Alfie was admitted to Alder Hey hospital’s emergency department on December 14, 2016 after an episode of coughing, high temperature and, according to a subsequent court decision, “rhythmic jerking of all four limbs and his jaw.” The boy was diagnosed with acute viral bronchiolitis and a possible prolonged febrile convulsion. He began to jerk again, and these seizures worsened the next day. Alfie was then treated with Midazolam and then, on the 16th, with Vigabatin instead. A doctor described him as “comatose” from this time forward. On December 19, it was discovered that Alfie had a slow breathing rate and apnea (pauses in breathing). Alfie went into cardiac arrest and was given an oxygen mask.
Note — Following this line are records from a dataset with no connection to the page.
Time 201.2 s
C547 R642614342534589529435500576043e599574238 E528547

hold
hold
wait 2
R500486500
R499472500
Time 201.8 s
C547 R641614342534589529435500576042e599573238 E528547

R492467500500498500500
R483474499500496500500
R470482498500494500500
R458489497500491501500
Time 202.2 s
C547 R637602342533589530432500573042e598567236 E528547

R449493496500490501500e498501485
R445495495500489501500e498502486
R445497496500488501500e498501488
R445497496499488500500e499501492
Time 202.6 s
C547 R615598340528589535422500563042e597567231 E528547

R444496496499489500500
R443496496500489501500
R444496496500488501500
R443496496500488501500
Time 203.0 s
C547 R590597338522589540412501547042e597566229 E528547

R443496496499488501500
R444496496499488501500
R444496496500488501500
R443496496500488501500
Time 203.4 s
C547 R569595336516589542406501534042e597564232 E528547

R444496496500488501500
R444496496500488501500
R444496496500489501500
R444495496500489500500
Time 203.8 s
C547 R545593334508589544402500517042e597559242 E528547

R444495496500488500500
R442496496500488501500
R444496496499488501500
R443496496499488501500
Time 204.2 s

He was admitted to the Paediatric Intensive Care Unit, and was later diagnosed with pneumonia. In January 2017, Alfie’s parents were warned he might die. Nevertheless the boy recovered from pneumonia, albeit without any improvement to the health of his brain. Doctors from Alder Hey and additional doctors consulted by Alfie’s parents agreed that the child had a fatal neurodegenerative disorder. It remained undiagnosed to the end.

When Alfie’s condition declined, the hospital began to pressure his parents to remove him from life support.

They refused to give permission, and argued that Alfie’s difficulty in breathing on his own was due to an overdose of sedatives.  Undeterred, the hospital went to court to argue that ending treatment was in the child’s best interests. On February 20, 2018, Mr Justice Heydon of the UK Supreme Court ruled that it was in Alfie’s “best interests” to discontinue treatment, to be removed from his life support, and to receive palliative care at Alder Hey.

Alfie’s parents appealed the decision before the UK Court of Appeal and the UK Supreme Court before pleading their case to the European Court of Human Rights this March. The ECHR ruled that their appeal to take their son elsewhere in the European Union was “inadmissible” and that the child’s rights under the European Convention on Human Rights were not being violated. The court also refused to block Heydon’s decision that Alfie’s doctors could remove the boy’s life support.

Alder Hey then applied to the High Court to set a date for his treatment to end. Alfie’s parents responded with more appeals, all of which were denied.

Pope Francis repeatedly spoke out in support of Alfie’s parents, and an Italian priest, Fr. Gabriele Brusco, offered spiritual help to the Evans family until he was recalled to London.

On Friday, April 20, the UK High Court denied Alfie’s parents’ final appeal that they be allowed to continue caring for their son and ordered Alder Hey remove his life support on April 23. The child died on April 28 at 2:30 A.M.